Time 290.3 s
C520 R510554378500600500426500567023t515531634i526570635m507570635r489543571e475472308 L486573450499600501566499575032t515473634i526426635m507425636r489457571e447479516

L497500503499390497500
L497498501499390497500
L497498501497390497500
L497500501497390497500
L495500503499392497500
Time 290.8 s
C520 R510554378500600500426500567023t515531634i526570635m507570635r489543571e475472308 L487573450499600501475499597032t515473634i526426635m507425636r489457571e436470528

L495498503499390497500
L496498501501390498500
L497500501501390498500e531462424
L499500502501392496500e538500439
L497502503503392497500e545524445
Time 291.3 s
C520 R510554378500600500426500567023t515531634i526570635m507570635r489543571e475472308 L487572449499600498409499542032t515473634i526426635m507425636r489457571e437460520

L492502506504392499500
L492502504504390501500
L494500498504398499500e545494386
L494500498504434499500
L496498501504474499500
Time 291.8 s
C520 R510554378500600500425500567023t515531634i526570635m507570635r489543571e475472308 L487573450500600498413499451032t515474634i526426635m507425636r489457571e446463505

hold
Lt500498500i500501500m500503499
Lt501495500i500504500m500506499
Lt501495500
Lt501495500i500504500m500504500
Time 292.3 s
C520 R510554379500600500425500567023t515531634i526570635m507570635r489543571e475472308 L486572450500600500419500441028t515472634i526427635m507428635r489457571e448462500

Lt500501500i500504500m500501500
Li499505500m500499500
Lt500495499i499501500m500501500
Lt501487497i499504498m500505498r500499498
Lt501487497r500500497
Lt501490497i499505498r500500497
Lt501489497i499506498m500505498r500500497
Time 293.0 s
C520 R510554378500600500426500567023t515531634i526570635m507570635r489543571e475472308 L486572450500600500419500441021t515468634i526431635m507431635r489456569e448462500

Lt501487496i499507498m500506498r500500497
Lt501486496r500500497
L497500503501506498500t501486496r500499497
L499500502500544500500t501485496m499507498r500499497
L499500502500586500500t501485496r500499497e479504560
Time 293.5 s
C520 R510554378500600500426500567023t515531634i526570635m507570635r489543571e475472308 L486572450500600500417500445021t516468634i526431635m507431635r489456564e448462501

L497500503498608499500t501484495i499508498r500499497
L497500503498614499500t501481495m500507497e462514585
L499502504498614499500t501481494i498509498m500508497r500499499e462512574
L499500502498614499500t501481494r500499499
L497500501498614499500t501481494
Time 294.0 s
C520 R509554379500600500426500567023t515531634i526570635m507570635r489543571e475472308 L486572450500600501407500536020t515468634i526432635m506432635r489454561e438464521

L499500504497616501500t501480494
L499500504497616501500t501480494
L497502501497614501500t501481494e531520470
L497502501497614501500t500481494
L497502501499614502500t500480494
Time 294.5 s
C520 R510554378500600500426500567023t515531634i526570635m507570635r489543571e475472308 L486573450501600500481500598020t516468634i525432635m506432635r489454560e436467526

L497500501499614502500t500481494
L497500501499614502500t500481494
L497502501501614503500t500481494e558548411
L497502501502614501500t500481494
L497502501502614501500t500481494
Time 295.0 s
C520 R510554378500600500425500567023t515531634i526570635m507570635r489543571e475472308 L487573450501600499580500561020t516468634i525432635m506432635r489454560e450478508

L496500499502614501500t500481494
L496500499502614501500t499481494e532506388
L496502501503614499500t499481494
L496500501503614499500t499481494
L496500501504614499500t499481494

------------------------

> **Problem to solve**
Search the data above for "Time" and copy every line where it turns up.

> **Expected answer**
Time 290.3 s
Time 290.8 s
Time 291.3 s
Time 291.8 s
Time 292.3 s
Time 293.0 s
Time 293.5 s
Time 294.0 s
Time 294.5 s
Time 295.0 s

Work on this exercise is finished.